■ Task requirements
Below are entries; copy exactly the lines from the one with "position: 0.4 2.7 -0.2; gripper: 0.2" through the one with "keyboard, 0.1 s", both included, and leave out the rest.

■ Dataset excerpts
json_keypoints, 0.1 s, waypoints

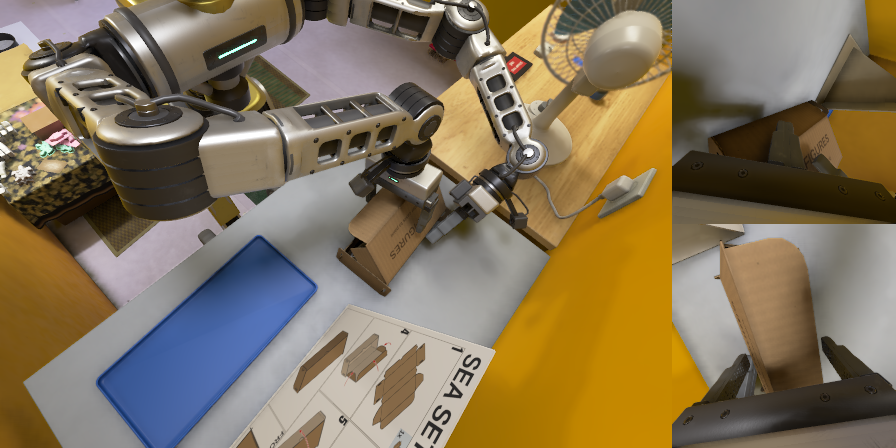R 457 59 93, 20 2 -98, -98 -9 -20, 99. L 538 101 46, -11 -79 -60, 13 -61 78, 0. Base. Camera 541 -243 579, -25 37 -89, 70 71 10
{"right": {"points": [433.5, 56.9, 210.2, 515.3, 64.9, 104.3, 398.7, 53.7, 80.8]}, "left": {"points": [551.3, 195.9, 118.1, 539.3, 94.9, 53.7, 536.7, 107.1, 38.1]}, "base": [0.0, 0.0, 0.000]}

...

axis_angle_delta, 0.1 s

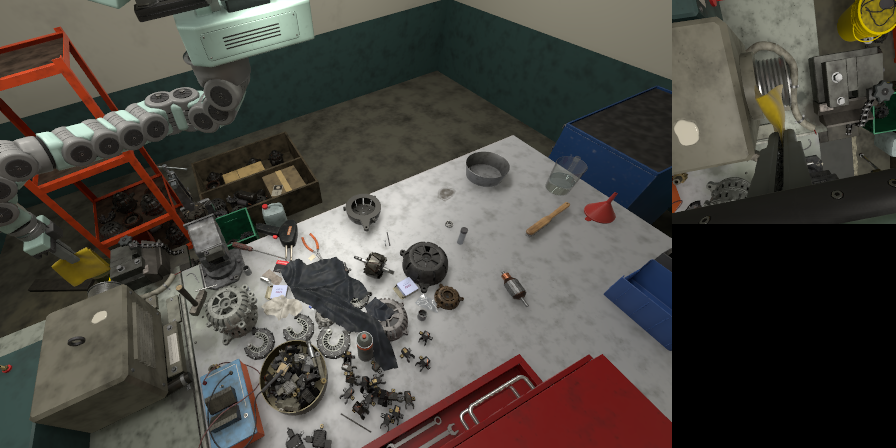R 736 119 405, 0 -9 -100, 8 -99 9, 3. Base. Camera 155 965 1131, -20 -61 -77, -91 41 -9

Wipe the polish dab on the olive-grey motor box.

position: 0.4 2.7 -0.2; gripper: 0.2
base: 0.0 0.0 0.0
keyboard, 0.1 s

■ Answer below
position: 0.4 2.7 -0.2; gripper: 0.2
base: 0.0 0.0 0.0
keyboard, 0.1 s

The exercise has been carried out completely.